Currently `kvm_vcpu_arch` stores all Monitor Mode Control registers
in a flat array in order: mmcr0, mmcr1, mmcra, mmcr2, mmcrs
Split this to give mmcra and mmcrs its own entries in vcpu and
use a flat array for mmcr0 to mmcr2. This patch implements this
cleanup to make code easier to read.

Signed-off-by: Athira Rajeev <atrajeev@linux.vnet.ibm.com>
---
 arch/powerpc/include/asm/kvm_host.h       |  4 +++-
 arch/powerpc/include/uapi/asm/kvm.h       |  4 ++--
 arch/powerpc/kernel/asm-offsets.c         |  2 ++
 arch/powerpc/kvm/book3s_hv.c              | 16 ++++++++++++++--
 arch/powerpc/kvm/book3s_hv_rmhandlers.S   | 12 ++++++------
 tools/arch/powerpc/include/uapi/asm/kvm.h |  4 ++--
 6 files changed, 29 insertions(+), 13 deletions(-)

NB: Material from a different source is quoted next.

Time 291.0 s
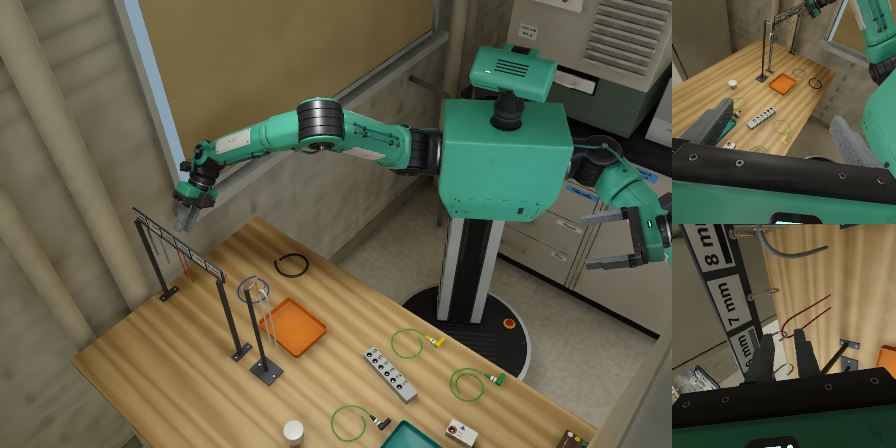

diff --git a/arch/powerpc/include/asm/kvm_host.h b/arch/powerpc/include/asm/kvm_host.h
index 7e2d061..fc115e2 100644
--- a/arch/powerpc/include/asm/kvm_host.h
+++ b/arch/powerpc/include/asm/kvm_host.h
@@ -637,7 +637,9 @@ struct kvm_vcpu_arch {
 	u32 ccr1;
 	u32 dbsr;
 
-	u64 mmcr[5];
+	u64 mmcr[3];
+	u64 mmcra;
+	u64 mmcrs;
 	u32 pmc[8];
 	u32 spmc[2];
 	u64 siar;
diff --git a/arch/powerpc/include/uapi/asm/kvm.h b/arch/powerpc/include/uapi/asm/kvm.h
index 264e266..e55d847 100644
--- a/arch/powerpc/include/uapi/asm/kvm.h
+++ b/arch/powerpc/include/uapi/asm/kvm.h
@@ -510,8 +510,8 @@ struct kvm_ppc_cpu_char {
 
 #define KVM_REG_PPC_MMCR0	(KVM_REG_PPC | KVM_REG_SIZE_U64 | 0x10)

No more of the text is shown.